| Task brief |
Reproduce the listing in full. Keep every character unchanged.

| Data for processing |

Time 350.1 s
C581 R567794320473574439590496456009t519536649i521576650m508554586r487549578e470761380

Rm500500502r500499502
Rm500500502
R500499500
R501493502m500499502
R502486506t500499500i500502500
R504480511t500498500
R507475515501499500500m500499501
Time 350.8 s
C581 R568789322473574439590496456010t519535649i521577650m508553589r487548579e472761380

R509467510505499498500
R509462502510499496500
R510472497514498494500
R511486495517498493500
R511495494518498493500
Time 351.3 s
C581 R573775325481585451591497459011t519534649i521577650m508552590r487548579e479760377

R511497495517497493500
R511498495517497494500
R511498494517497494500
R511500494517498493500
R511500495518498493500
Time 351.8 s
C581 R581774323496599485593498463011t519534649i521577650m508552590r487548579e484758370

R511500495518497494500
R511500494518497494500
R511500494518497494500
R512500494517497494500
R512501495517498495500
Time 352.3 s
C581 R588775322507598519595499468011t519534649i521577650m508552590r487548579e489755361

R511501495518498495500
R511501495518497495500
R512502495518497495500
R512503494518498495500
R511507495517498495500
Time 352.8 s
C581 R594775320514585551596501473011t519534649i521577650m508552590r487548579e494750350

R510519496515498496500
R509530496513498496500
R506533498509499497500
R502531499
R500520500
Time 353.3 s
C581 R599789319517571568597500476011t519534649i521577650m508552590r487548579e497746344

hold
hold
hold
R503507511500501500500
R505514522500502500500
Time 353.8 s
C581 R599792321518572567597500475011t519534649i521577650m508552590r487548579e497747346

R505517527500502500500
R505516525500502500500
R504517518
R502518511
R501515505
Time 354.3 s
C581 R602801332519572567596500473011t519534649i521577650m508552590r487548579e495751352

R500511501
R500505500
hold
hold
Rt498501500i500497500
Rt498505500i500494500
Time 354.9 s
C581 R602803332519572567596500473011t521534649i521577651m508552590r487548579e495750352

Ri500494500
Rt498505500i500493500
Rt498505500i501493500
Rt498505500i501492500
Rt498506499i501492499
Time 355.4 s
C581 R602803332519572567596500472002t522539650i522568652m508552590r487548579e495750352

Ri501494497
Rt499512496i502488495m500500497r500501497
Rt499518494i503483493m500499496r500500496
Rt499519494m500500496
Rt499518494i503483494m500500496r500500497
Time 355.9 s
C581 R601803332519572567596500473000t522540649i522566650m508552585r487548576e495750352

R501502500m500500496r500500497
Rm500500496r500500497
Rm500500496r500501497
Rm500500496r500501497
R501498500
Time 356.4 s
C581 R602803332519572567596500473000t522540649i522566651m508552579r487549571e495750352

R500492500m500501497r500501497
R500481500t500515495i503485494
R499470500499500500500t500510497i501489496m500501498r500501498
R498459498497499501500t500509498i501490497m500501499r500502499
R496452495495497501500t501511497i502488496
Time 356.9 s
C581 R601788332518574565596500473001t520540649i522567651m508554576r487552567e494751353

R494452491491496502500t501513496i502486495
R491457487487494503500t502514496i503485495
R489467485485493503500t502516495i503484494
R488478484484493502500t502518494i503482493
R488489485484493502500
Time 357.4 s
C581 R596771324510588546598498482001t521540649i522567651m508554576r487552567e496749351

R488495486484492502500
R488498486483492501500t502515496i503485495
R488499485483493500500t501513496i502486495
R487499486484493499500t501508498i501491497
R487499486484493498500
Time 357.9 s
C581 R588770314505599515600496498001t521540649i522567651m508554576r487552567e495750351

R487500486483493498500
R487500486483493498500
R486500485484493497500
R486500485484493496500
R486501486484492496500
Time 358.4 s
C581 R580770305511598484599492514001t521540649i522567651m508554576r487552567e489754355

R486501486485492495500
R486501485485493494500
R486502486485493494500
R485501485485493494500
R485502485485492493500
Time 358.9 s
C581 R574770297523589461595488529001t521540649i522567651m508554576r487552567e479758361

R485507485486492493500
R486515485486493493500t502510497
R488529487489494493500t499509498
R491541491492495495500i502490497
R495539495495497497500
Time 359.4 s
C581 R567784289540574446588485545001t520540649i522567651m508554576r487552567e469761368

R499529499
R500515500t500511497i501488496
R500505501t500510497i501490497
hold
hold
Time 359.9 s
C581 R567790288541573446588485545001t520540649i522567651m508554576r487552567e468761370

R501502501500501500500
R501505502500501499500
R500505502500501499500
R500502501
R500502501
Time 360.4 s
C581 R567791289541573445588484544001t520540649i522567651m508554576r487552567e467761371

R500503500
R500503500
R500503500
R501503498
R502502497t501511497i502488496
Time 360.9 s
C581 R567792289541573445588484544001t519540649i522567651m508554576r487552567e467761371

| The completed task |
Time 350.1 s
C581 R567794320473574439590496456009t519536649i521576650m508554586r487549578e470761380

Rm500500502r500499502
Rm500500502
R500499500
R501493502m500499502
R502486506t500499500i500502500
R504480511t500498500
R507475515501499500500m500499501
Time 350.8 s
C581 R568789322473574439590496456010t519535649i521577650m508553589r487548579e472761380

R509467510505499498500
R509462502510499496500
R510472497514498494500
R511486495517498493500
R511495494518498493500
Time 351.3 s
C581 R573775325481585451591497459011t519534649i521577650m508552590r487548579e479760377

R511497495517497493500
R511498495517497494500
R511498494517497494500
R511500494517498493500
R511500495518498493500
Time 351.8 s
C581 R581774323496599485593498463011t519534649i521577650m508552590r487548579e484758370

R511500495518497494500
R511500494518497494500
R511500494518497494500
R512500494517497494500
R512501495517498495500
Time 352.3 s
C581 R588775322507598519595499468011t519534649i521577650m508552590r487548579e489755361

R511501495518498495500
R511501495518497495500
R512502495518497495500
R512503494518498495500
R511507495517498495500
Time 352.8 s
C581 R594775320514585551596501473011t519534649i521577650m508552590r487548579e494750350

R510519496515498496500
R509530496513498496500
R506533498509499497500
R502531499
R500520500
Time 353.3 s
C581 R599789319517571568597500476011t519534649i521577650m508552590r487548579e497746344

hold
hold
hold
R503507511500501500500
R505514522500502500500
Time 353.8 s
C581 R599792321518572567597500475011t519534649i521577650m508552590r487548579e497747346

R505517527500502500500
R505516525500502500500
R504517518
R502518511
R501515505
Time 354.3 s
C581 R602801332519572567596500473011t519534649i521577650m508552590r487548579e495751352

R500511501
R500505500
hold
hold
Rt498501500i500497500
Rt498505500i500494500
Time 354.9 s
C581 R602803332519572567596500473011t521534649i521577651m508552590r487548579e495750352

Ri500494500
Rt498505500i500493500
Rt498505500i501493500
Rt498505500i501492500
Rt498506499i501492499
Time 355.4 s
C581 R602803332519572567596500472002t522539650i522568652m508552590r487548579e495750352

Ri501494497
Rt499512496i502488495m500500497r500501497
Rt499518494i503483493m500499496r500500496
Rt499519494m500500496
Rt499518494i503483494m500500496r500500497
Time 355.9 s
C581 R601803332519572567596500473000t522540649i522566650m508552585r487548576e495750352

R501502500m500500496r500500497
Rm500500496r500500497
Rm500500496r500501497
Rm500500496r500501497
R501498500
Time 356.4 s
C581 R602803332519572567596500473000t522540649i522566651m508552579r487549571e495750352

R500492500m500501497r500501497
R500481500t500515495i503485494
R499470500499500500500t500510497i501489496m500501498r500501498
R498459498497499501500t500509498i501490497m500501499r500502499
R496452495495497501500t501511497i502488496
Time 356.9 s
C581 R601788332518574565596500473001t520540649i522567651m508554576r487552567e494751353

R494452491491496502500t501513496i502486495
R491457487487494503500t502514496i503485495
R489467485485493503500t502516495i503484494
R488478484484493502500t502518494i503482493
R488489485484493502500
Time 357.4 s
C581 R596771324510588546598498482001t521540649i522567651m508554576r487552567e496749351

R488495486484492502500
R488498486483492501500t502515496i503485495
R488499485483493500500t501513496i502486495
R487499486484493499500t501508498i501491497
R487499486484493498500
Time 357.9 s
C581 R588770314505599515600496498001t521540649i522567651m508554576r487552567e495750351

R487500486483493498500
R487500486483493498500
R486500485484493497500
R486500485484493496500
R486501486484492496500
Time 358.4 s
C581 R580770305511598484599492514001t521540649i522567651m508554576r487552567e489754355

R486501486485492495500
R486501485485493494500
R486502486485493494500
R485501485485493494500
R485502485485492493500
Time 358.9 s
C581 R574770297523589461595488529001t521540649i522567651m508554576r487552567e479758361

R485507485486492493500
R486515485486493493500t502510497
R488529487489494493500t499509498
R491541491492495495500i502490497
R495539495495497497500
Time 359.4 s
C581 R567784289540574446588485545001t520540649i522567651m508554576r487552567e469761368

R499529499
R500515500t500511497i501488496
R500505501t500510497i501490497
hold
hold
Time 359.9 s
C581 R567790288541573446588485545001t520540649i522567651m508554576r487552567e468761370

R501502501500501500500
R501505502500501499500
R500505502500501499500
R500502501
R500502501
Time 360.4 s
C581 R567791289541573445588484544001t520540649i522567651m508554576r487552567e467761371

R500503500
R500503500
R500503500
R501503498
R502502497t501511497i502488496
Time 360.9 s
C581 R567792289541573445588484544001t519540649i522567651m508554576r487552567e467761371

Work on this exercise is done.